European Association for the Study of the Liver
In patients with decompensated cirrhosis, the etiologic factor should be removed—particularly alcohol consumption and hepatitis B or C virus infection—as this strategy is associated with decreased risk of decompensation and increased survival.
Strategies based on targeting abnormalities in gut-liver axis by antibiotic administration (ie, rifaximin), improving the disturbed systemic circulatory function (ie, long-term albumin administration), decreasing the inflammatory state (ie, statins), and reducing portal hypertension (ie, beta blockers) have shown potential benefit to decrease cirrhosis progression in patients with decompensated cirrhosis.

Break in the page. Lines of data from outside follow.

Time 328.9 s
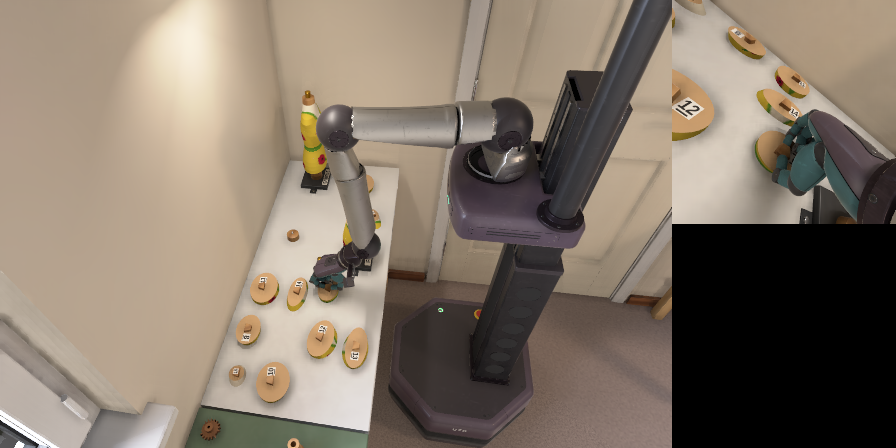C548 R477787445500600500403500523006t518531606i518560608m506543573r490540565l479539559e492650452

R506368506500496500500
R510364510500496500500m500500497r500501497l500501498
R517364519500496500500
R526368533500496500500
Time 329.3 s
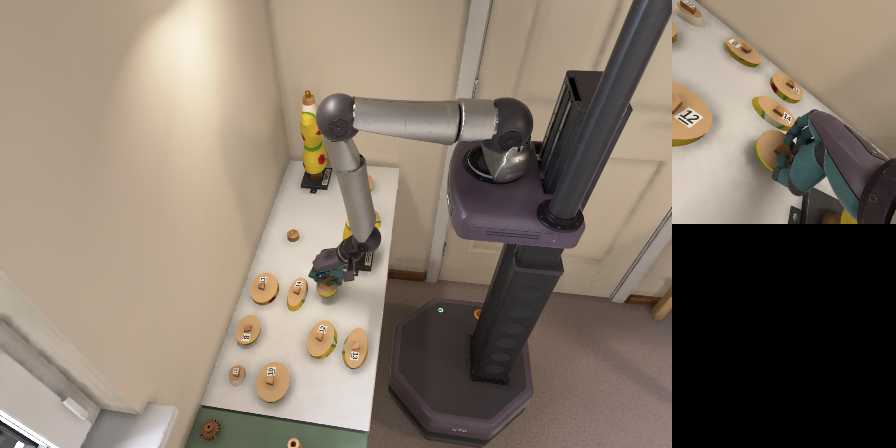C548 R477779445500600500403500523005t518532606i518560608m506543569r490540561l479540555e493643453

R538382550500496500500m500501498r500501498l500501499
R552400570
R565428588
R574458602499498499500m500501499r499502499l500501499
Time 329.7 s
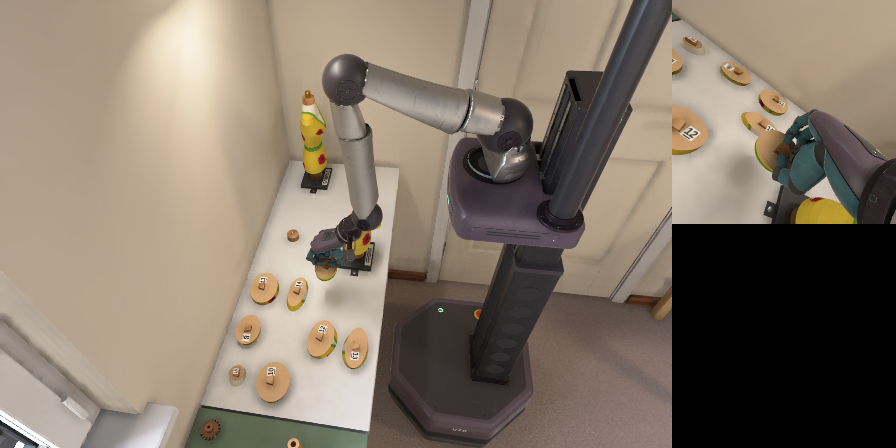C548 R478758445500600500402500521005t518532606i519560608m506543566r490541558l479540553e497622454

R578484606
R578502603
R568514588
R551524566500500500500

A diagnostic paracentesis is recommended in all patients with new-onset grade 2 or 3 ascites, or in those hospitalized for worsening of ascites or any complication of cirrhosis.
Neutrophil count and culture of ascitic fluid culture (bedside inoculation blood culture bottles with 10 ml fluid each) should be performed to exclude bacterial peritonitis. A neutrophil count above 250 cells/µL is required to diagnose spontaneous bacterial peritonitis (SBP).
Ascitic total protein concentration should be performed to identify patients at higher risk of developing SBP.
The serum ascites albumin gradient (SAAG) should be calculated when the cause of ascites is not immediately evident, and/or when conditions other than cirrhosis are suspected.
Cytology should be performed to differentiate malignancy-related from non-malignant ascites.
Since the development of grade 2 or 3 ascites in patients with cirrhosis is associated with reduced survival, liver transplantation (LT) should be considered as a potential treatment option.
A moderate restriction of sodium intake (80–120 mmol/day, corresponding to 4.6–6.9 g of salt) is recommended in patients with moderate, uncomplicated ascites. This is generally equivalent to a no-added-salt diet with avoidance of pre-prepared meals. Adequate nutritional education of patients on how to manage dietary sodium is also recommended.
Diets with a very low sodium content (<40 mmol/day) should be avoided, as they favor diuretic-induced complications and can endanger a patient’s nutritional status.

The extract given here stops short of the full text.